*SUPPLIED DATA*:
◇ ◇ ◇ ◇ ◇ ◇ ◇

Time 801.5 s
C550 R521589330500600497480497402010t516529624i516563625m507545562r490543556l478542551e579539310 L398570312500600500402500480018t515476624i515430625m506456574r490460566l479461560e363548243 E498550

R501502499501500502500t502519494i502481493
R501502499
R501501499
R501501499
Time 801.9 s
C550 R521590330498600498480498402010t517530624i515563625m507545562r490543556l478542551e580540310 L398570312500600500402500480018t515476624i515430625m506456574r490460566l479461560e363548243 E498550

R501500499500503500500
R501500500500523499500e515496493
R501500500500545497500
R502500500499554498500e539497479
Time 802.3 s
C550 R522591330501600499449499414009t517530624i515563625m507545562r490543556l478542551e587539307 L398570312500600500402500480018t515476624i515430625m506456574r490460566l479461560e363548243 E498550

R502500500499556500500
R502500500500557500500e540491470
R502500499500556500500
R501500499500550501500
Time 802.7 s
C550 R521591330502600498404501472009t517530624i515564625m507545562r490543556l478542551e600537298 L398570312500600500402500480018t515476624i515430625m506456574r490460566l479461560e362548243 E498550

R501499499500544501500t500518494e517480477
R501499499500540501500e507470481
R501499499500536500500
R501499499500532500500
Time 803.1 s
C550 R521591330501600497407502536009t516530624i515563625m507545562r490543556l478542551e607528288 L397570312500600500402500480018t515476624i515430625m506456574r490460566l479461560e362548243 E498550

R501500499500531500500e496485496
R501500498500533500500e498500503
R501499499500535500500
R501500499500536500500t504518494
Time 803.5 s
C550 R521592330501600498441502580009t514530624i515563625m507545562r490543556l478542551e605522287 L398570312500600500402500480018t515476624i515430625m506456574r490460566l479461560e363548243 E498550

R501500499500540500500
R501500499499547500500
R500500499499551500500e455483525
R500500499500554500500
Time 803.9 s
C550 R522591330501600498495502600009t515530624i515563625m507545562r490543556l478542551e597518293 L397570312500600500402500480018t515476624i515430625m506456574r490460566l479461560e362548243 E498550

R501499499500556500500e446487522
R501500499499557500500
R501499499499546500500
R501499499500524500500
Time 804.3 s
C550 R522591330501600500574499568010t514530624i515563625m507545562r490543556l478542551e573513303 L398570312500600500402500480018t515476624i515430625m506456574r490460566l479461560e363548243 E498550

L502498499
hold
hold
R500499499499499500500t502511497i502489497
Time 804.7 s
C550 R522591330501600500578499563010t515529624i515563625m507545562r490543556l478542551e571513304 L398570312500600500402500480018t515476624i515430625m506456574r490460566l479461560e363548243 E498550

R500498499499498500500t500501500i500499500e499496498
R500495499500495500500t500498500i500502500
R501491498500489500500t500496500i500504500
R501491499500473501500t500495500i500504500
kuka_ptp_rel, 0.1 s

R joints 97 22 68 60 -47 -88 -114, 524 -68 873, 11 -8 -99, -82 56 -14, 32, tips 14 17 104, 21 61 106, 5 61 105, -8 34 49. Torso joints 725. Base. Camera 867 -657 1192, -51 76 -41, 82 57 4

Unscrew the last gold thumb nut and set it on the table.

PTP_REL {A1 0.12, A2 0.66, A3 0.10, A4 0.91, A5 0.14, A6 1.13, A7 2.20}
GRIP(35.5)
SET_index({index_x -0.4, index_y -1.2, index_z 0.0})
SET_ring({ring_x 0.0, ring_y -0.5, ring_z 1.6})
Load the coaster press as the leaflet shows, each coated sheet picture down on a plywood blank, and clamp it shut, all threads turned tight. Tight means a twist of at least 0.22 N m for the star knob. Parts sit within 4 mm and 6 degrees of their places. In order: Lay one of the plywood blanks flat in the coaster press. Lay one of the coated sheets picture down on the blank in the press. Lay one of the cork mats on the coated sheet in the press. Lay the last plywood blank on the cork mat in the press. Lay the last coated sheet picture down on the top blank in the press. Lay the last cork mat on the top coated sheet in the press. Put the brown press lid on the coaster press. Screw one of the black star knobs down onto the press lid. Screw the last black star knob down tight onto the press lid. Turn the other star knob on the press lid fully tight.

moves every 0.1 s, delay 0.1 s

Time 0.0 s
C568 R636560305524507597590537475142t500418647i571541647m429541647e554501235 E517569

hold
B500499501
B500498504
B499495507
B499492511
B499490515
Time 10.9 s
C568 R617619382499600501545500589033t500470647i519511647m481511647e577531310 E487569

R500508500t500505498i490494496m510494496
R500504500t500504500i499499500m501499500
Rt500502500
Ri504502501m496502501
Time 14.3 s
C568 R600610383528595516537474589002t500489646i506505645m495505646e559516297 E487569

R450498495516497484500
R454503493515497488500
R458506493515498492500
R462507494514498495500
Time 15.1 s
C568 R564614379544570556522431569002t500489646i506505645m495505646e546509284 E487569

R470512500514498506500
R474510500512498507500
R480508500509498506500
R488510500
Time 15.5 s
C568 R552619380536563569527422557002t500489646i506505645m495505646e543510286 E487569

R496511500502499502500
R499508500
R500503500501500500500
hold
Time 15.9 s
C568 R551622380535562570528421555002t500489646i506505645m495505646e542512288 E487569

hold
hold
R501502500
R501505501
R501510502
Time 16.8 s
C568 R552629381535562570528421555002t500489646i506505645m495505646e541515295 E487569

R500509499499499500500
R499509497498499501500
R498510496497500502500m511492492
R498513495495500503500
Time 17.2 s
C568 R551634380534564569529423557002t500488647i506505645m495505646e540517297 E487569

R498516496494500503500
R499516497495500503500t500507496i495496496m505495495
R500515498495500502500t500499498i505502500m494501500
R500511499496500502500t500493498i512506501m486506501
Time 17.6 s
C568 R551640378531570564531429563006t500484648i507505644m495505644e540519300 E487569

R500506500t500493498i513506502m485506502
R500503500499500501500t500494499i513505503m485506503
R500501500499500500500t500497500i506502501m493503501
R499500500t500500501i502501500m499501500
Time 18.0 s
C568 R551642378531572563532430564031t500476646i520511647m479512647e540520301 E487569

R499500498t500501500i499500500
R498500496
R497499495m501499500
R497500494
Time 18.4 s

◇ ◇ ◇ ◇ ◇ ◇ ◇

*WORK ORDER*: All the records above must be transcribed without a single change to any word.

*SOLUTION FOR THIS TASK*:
Time 801.5 s
C550 R521589330500600497480497402010t516529624i516563625m507545562r490543556l478542551e579539310 L398570312500600500402500480018t515476624i515430625m506456574r490460566l479461560e363548243 E498550

R501502499501500502500t502519494i502481493
R501502499
R501501499
R501501499
Time 801.9 s
C550 R521590330498600498480498402010t517530624i515563625m507545562r490543556l478542551e580540310 L398570312500600500402500480018t515476624i515430625m506456574r490460566l479461560e363548243 E498550

R501500499500503500500
R501500500500523499500e515496493
R501500500500545497500
R502500500499554498500e539497479
Time 802.3 s
C550 R522591330501600499449499414009t517530624i515563625m507545562r490543556l478542551e587539307 L398570312500600500402500480018t515476624i515430625m506456574r490460566l479461560e363548243 E498550

R502500500499556500500
R502500500500557500500e540491470
R502500499500556500500
R501500499500550501500
Time 802.7 s
C550 R521591330502600498404501472009t517530624i515564625m507545562r490543556l478542551e600537298 L398570312500600500402500480018t515476624i515430625m506456574r490460566l479461560e362548243 E498550

R501499499500544501500t500518494e517480477
R501499499500540501500e507470481
R501499499500536500500
R501499499500532500500
Time 803.1 s
C550 R521591330501600497407502536009t516530624i515563625m507545562r490543556l478542551e607528288 L397570312500600500402500480018t515476624i515430625m506456574r490460566l479461560e362548243 E498550

R501500499500531500500e496485496
R501500498500533500500e498500503
R501499499500535500500
R501500499500536500500t504518494
Time 803.5 s
C550 R521592330501600498441502580009t514530624i515563625m507545562r490543556l478542551e605522287 L398570312500600500402500480018t515476624i515430625m506456574r490460566l479461560e363548243 E498550

R501500499500540500500
R501500499499547500500
R500500499499551500500e455483525
R500500499500554500500
Time 803.9 s
C550 R522591330501600498495502600009t515530624i515563625m507545562r490543556l478542551e597518293 L397570312500600500402500480018t515476624i515430625m506456574r490460566l479461560e362548243 E498550

R501499499500556500500e446487522
R501500499499557500500
R501499499499546500500
R501499499500524500500
Time 804.3 s
C550 R522591330501600500574499568010t514530624i515563625m507545562r490543556l478542551e573513303 L398570312500600500402500480018t515476624i515430625m506456574r490460566l479461560e363548243 E498550

L502498499
hold
hold
R500499499499499500500t502511497i502489497
Time 804.7 s
C550 R522591330501600500578499563010t515529624i515563625m507545562r490543556l478542551e571513304 L398570312500600500402500480018t515476624i515430625m506456574r490460566l479461560e363548243 E498550

R500498499499498500500t500501500i500499500e499496498
R500495499500495500500t500498500i500502500
R501491498500489500500t500496500i500504500
R501491499500473501500t500495500i500504500
kuka_ptp_rel, 0.1 s

R joints 97 22 68 60 -47 -88 -114, 524 -68 873, 11 -8 -99, -82 56 -14, 32, tips 14 17 104, 21 61 106, 5 61 105, -8 34 49. Torso joints 725. Base. Camera 867 -657 1192, -51 76 -41, 82 57 4

Unscrew the last gold thumb nut and set it on the table.

PTP_REL {A1 0.12, A2 0.66, A3 0.10, A4 0.91, A5 0.14, A6 1.13, A7 2.20}
GRIP(35.5)
SET_index({index_x -0.4, index_y -1.2, index_z 0.0})
SET_ring({ring_x 0.0, ring_y -0.5, ring_z 1.6})
Load the coaster press as the leaflet shows, each coated sheet picture down on a plywood blank, and clamp it shut, all threads turned tight. Tight means a twist of at least 0.22 N m for the star knob. Parts sit within 4 mm and 6 degrees of their places. In order: Lay one of the plywood blanks flat in the coaster press. Lay one of the coated sheets picture down on the blank in the press. Lay one of the cork mats on the coated sheet in the press. Lay the last plywood blank on the cork mat in the press. Lay the last coated sheet picture down on the top blank in the press. Lay the last cork mat on the top coated sheet in the press. Put the brown press lid on the coaster press. Screw one of the black star knobs down onto the press lid. Screw the last black star knob down tight onto the press lid. Turn the other star knob on the press lid fully tight.

moves every 0.1 s, delay 0.1 s

Time 0.0 s
C568 R636560305524507597590537475142t500418647i571541647m429541647e554501235 E517569

hold
B500499501
B500498504
B499495507
B499492511
B499490515
Time 10.9 s
C568 R617619382499600501545500589033t500470647i519511647m481511647e577531310 E487569

R500508500t500505498i490494496m510494496
R500504500t500504500i499499500m501499500
Rt500502500
Ri504502501m496502501
Time 14.3 s
C568 R600610383528595516537474589002t500489646i506505645m495505646e559516297 E487569

R450498495516497484500
R454503493515497488500
R458506493515498492500
R462507494514498495500
Time 15.1 s
C568 R564614379544570556522431569002t500489646i506505645m495505646e546509284 E487569

R470512500514498506500
R474510500512498507500
R480508500509498506500
R488510500
Time 15.5 s
C568 R552619380536563569527422557002t500489646i506505645m495505646e543510286 E487569

R496511500502499502500
R499508500
R500503500501500500500
hold
Time 15.9 s
C568 R551622380535562570528421555002t500489646i506505645m495505646e542512288 E487569

hold
hold
R501502500
R501505501
R501510502
Time 16.8 s
C568 R552629381535562570528421555002t500489646i506505645m495505646e541515295 E487569

R500509499499499500500
R499509497498499501500
R498510496497500502500m511492492
R498513495495500503500
Time 17.2 s
C568 R551634380534564569529423557002t500488647i506505645m495505646e540517297 E487569

R498516496494500503500
R499516497495500503500t500507496i495496496m505495495
R500515498495500502500t500499498i505502500m494501500
R500511499496500502500t500493498i512506501m486506501
Time 17.6 s
C568 R551640378531570564531429563006t500484648i507505644m495505644e540519300 E487569

R500506500t500493498i513506502m485506502
R500503500499500501500t500494499i513505503m485506503
R500501500499500500500t500497500i506502501m493503501
R499500500t500500501i502501500m499501500
Time 18.0 s
C568 R551642378531572563532430564031t500476646i520511647m479512647e540520301 E487569

R499500498t500501500i499500500
R498500496
R497499495m501499500
R497500494
Time 18.4 s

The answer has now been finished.